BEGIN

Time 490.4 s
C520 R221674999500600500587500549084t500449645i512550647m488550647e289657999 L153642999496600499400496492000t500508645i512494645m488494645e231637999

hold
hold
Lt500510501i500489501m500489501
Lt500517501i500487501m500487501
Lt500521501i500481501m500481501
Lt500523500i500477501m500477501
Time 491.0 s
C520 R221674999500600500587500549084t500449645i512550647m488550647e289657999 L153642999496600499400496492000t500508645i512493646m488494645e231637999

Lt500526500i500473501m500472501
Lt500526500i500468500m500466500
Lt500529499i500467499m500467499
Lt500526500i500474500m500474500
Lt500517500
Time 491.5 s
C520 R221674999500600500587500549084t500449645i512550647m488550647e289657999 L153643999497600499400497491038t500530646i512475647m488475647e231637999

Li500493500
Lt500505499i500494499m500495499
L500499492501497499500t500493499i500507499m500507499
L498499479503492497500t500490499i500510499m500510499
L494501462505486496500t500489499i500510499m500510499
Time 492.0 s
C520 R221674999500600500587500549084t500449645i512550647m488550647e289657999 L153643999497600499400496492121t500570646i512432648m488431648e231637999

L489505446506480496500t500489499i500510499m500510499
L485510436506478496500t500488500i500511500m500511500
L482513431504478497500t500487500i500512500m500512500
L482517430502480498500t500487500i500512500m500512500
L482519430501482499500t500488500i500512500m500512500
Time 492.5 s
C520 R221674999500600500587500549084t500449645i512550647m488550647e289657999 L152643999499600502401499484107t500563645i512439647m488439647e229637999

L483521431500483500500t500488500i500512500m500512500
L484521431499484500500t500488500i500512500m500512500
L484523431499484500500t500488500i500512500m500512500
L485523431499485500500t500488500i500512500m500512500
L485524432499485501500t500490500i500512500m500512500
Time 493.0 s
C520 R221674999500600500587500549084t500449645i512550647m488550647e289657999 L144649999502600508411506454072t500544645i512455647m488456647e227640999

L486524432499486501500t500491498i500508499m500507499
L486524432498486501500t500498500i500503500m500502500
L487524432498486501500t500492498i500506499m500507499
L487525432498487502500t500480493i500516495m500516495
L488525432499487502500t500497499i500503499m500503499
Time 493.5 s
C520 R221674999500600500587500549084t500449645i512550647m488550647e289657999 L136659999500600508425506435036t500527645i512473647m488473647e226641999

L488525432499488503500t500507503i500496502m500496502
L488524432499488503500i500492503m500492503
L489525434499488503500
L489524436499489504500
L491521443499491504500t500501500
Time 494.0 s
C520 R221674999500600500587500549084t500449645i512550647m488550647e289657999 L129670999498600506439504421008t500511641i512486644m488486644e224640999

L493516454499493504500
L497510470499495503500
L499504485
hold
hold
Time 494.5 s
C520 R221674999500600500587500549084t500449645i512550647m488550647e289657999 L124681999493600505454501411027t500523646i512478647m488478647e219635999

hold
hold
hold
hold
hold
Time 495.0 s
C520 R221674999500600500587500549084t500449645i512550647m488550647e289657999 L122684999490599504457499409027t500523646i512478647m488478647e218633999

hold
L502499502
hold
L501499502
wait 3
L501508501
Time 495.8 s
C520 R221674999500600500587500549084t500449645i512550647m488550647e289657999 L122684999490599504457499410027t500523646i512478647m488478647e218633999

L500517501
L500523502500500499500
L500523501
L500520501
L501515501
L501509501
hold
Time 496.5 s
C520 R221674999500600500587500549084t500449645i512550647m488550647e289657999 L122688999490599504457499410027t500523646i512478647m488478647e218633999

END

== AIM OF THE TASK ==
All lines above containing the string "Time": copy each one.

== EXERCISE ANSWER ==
Time 490.4 s
Time 491.0 s
Time 491.5 s
Time 492.0 s
Time 492.5 s
Time 493.0 s
Time 493.5 s
Time 494.0 s
Time 494.5 s
Time 495.0 s
Time 495.8 s
Time 496.5 s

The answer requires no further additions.